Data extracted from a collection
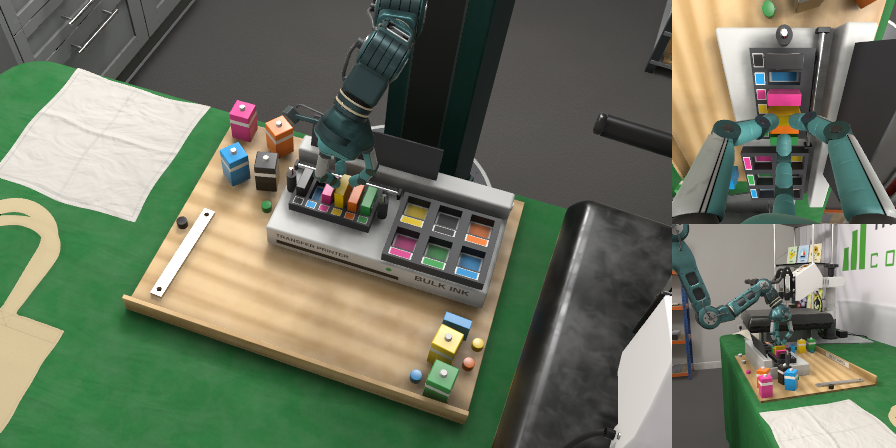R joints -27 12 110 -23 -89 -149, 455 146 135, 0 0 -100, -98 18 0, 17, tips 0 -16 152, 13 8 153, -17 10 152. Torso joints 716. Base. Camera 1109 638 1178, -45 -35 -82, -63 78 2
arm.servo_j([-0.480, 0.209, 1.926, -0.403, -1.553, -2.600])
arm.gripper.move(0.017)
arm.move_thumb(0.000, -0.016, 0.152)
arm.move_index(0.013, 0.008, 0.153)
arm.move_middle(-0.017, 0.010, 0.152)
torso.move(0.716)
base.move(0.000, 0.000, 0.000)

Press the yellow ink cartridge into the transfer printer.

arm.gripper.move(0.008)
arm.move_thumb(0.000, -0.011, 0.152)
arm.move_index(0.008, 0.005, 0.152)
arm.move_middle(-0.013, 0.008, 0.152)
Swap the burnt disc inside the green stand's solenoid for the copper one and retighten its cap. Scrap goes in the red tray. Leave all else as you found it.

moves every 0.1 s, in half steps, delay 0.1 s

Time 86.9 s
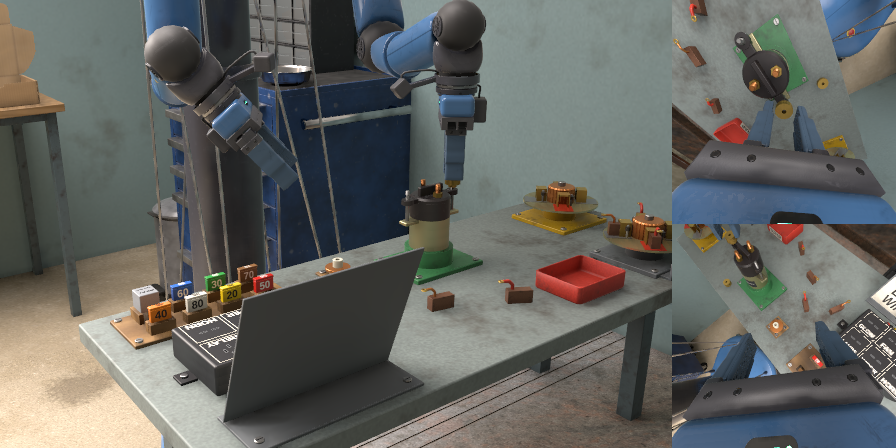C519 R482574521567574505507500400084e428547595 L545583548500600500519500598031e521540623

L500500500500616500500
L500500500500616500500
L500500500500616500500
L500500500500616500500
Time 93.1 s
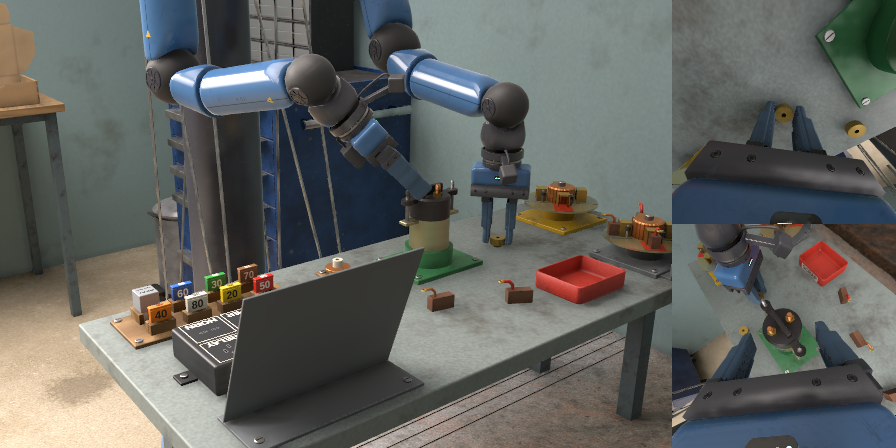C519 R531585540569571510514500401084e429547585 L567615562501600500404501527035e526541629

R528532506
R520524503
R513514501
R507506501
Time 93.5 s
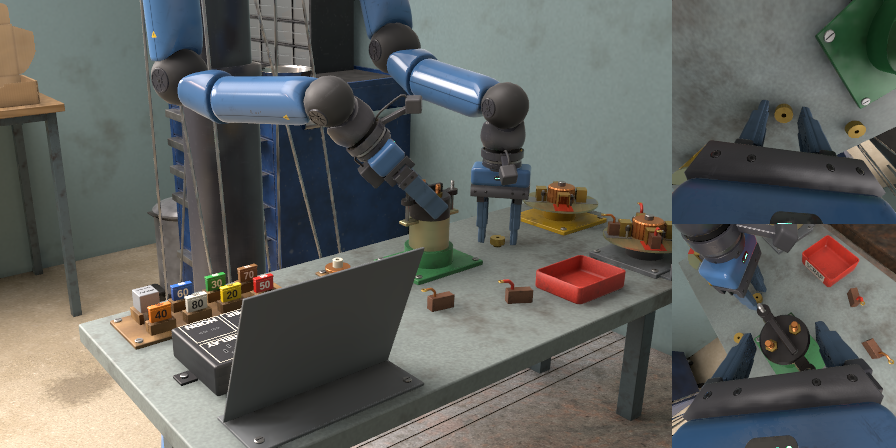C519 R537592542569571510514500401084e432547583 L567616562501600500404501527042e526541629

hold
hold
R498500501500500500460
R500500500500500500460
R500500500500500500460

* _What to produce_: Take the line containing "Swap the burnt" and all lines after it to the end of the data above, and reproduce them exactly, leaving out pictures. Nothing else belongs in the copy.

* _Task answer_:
Swap the burnt disc inside the green stand's solenoid for the copper one and retighten its cap. Scrap goes in the red tray. Leave all else as you found it.

moves every 0.1 s, in half steps, delay 0.1 s

Time 86.9 s
C519 R482574521567574505507500400084e428547595 L545583548500600500519500598031e521540623

L500500500500616500500
L500500500500616500500
L500500500500616500500
L500500500500616500500
Time 93.1 s
C519 R531585540569571510514500401084e429547585 L567615562501600500404501527035e526541629

R528532506
R520524503
R513514501
R507506501
Time 93.5 s
C519 R537592542569571510514500401084e432547583 L567616562501600500404501527042e526541629

hold
hold
R498500501500500500460
R500500500500500500460
R500500500500500500460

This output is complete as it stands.